The school head (kôchô) exercises his authority by delegation of the kyôiku iinkai. The prefecture issues guidelines and recommendations that influence local choices. The statutory working week of teachers is 40 hours at the national level but, in reality, teachers work between 52 hours and 60 hours per week: 20 hours are devoted to teaching, and more than half their time is devoted to meetings and various commissions (Satô 2007: 22, Lévi-Alvarès 2007: 157). Teachers have a bachelor’s degree (4 years in Japan) and are recruited by exams set up in each prefecture: they hold their position only in this prefecture, which is a significant difference compared to many countries. They are transferred, within the same prefecture, every 6-7 years, and every 3-4 years for their colleagues who have become heads of institutions. This development dates from the early 2000s, because previously, teachers remained in the same district all their lives.

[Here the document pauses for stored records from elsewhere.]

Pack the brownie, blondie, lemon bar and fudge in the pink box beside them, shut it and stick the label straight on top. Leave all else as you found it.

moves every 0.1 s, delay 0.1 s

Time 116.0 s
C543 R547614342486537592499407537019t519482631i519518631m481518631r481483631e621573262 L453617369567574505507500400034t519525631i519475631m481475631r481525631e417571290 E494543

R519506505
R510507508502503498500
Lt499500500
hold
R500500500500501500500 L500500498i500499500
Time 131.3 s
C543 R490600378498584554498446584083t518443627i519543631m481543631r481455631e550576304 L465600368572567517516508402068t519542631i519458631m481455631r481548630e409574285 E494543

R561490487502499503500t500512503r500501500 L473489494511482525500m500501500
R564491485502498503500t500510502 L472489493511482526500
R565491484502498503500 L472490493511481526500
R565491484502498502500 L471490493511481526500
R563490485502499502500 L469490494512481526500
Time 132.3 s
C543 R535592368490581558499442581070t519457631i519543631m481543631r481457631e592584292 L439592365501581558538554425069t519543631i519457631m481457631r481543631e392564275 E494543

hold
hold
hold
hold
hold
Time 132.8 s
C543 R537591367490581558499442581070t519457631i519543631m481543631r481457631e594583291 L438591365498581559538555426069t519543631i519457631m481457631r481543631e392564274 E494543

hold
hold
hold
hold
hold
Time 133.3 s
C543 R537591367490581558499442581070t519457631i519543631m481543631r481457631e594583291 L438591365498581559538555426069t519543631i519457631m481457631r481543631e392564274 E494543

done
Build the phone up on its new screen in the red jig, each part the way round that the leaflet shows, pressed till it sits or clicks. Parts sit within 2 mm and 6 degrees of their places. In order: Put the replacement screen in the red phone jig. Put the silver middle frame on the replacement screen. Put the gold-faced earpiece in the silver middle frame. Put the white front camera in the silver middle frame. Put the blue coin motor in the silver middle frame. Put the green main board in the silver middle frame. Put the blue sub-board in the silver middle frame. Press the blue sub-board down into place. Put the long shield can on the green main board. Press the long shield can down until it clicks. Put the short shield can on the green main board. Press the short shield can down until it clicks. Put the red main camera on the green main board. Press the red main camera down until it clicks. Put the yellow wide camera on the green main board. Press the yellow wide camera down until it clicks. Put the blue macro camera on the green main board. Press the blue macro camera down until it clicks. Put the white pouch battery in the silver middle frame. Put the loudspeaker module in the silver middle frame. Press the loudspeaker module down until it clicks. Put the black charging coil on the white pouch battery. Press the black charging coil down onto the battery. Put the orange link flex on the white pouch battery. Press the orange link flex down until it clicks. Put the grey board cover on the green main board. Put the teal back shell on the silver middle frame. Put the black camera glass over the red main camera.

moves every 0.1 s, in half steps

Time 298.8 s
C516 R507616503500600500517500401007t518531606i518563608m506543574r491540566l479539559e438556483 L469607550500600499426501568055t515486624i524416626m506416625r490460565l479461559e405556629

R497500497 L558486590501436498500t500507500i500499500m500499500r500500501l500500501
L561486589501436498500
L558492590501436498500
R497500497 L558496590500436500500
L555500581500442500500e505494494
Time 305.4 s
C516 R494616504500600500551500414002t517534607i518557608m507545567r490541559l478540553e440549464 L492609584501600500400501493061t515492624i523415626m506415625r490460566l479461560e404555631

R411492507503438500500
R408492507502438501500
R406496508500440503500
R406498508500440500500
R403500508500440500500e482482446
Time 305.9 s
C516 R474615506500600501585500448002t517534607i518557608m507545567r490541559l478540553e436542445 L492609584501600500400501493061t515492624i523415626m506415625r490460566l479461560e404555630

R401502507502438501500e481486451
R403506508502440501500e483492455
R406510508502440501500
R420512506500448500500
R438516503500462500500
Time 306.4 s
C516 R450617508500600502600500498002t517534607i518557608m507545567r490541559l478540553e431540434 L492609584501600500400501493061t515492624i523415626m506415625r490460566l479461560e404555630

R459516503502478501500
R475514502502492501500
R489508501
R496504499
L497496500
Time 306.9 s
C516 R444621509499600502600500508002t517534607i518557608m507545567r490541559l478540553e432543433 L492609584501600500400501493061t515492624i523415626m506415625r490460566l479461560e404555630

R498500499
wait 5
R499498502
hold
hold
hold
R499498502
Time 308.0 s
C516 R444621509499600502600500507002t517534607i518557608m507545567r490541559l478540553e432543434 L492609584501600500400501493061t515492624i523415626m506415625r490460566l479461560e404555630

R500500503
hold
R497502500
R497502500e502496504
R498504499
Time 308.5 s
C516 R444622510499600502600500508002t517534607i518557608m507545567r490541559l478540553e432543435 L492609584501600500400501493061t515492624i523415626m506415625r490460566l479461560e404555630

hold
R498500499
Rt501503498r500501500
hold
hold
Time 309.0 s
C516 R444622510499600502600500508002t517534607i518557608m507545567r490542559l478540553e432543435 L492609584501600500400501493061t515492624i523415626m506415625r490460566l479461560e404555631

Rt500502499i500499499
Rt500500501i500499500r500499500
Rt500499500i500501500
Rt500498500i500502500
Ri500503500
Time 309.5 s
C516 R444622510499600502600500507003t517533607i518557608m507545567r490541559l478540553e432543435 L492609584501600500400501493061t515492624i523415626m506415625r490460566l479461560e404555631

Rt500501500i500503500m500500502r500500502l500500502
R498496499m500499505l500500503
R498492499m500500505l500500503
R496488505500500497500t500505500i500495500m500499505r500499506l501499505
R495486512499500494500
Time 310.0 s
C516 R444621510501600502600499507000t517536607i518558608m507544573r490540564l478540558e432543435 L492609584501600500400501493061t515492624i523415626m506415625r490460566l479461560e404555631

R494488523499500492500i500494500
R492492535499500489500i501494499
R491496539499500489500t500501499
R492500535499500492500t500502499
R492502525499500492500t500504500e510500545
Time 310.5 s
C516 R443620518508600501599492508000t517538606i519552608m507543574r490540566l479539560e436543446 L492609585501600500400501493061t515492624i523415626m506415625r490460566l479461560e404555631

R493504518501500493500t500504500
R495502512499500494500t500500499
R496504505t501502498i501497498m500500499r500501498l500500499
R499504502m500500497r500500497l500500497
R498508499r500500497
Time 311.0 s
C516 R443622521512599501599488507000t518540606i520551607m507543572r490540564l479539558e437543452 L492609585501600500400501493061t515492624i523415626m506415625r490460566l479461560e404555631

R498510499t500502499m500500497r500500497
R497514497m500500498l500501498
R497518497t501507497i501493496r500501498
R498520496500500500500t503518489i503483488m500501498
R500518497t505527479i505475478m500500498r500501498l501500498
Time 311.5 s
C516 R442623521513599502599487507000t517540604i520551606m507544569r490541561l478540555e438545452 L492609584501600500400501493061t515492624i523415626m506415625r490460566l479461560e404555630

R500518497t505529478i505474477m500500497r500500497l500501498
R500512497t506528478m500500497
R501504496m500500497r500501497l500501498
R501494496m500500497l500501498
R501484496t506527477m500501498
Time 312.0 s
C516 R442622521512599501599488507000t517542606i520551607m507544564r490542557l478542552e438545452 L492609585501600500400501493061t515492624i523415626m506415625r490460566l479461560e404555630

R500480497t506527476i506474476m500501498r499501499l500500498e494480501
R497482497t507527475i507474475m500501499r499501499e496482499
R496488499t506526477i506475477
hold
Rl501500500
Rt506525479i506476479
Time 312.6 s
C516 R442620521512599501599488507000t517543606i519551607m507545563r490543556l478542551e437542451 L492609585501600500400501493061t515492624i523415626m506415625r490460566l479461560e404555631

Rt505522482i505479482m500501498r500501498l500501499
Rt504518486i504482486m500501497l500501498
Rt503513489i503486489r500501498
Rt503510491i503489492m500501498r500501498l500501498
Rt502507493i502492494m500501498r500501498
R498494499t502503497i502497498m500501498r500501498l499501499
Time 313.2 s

The mission of the middle schools as defined by Japanese legal texts is teaching, the formation of the person, the learning of collective life, and the acquisition of moral sensibility (Lévi-Alvarès 2007: 168). This mission is conducted through various activities: moral education (dôtoku katsudô), special activities (tokubetsu katsudô), group-management class (gakkyü katsudô), activities of the student association (seitokai katsudô), club activities (kurabu katsudô), and organization of the different collective manifestations of the school (gakkô gyôji). Globally, one often hears that the teaching profession does not correspond to the expectations of young recruits. However, one of the significant differences with many Western countries is that speaking at meetings is discouraged for newcomers, as it does not correspond to the expectations of the teaching profession. Implicitly, young recruits are expected to start speaking when they have more experience and knowledge of the institution. It can last several years, but at the age of 35, it seems that one can begin to make one’s voice heard (Lévi-Alvarès 2007: 175). One of the reasons given to explain this is a principle of seniority -the older one is, the higher the status - where peer recognition depends on active and prolonged immersion in the school environment. For example, school management (gakkô keiei) books clearly define the teacher’s career: at age 20, he works exclusively with students as a teacher and facilitator; at age 30, he thinks of the insertion of his activity in the educational project of the establishment; at age 40, he assumes administrative responsibilities; and at age 50, he can choose a career as principal or deputy (Lévi-Alvarès 2007: 175). Hierarchy is everywhere. In the school field, it is between the different staff members, between the teacher and the pupil, between the pupils, and between the schools. There is always an inferior and a superior: there is always an older colleague, or a friend of a higher class (senpai Ikôhai), and establishments are classified according to an index, the hensachi. Hierarchy is a benchmark that allows individuals to situate themselves, to orient and limit their possibilities, and to focus their choices.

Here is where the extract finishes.